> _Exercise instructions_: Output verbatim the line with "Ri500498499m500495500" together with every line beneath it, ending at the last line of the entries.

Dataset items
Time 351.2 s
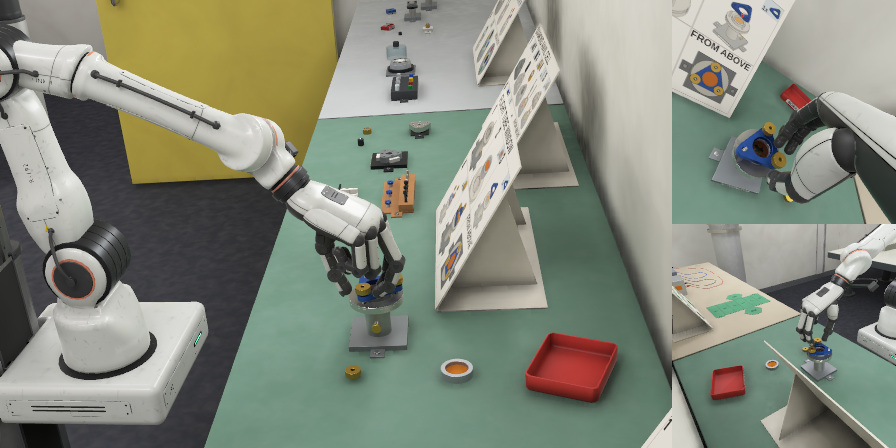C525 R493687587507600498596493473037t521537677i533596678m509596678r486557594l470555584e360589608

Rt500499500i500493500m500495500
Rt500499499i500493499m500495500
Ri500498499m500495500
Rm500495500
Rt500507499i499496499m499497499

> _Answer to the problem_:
Ri500498499m500495500
Rm500495500
Rt500507499i499496499m499497499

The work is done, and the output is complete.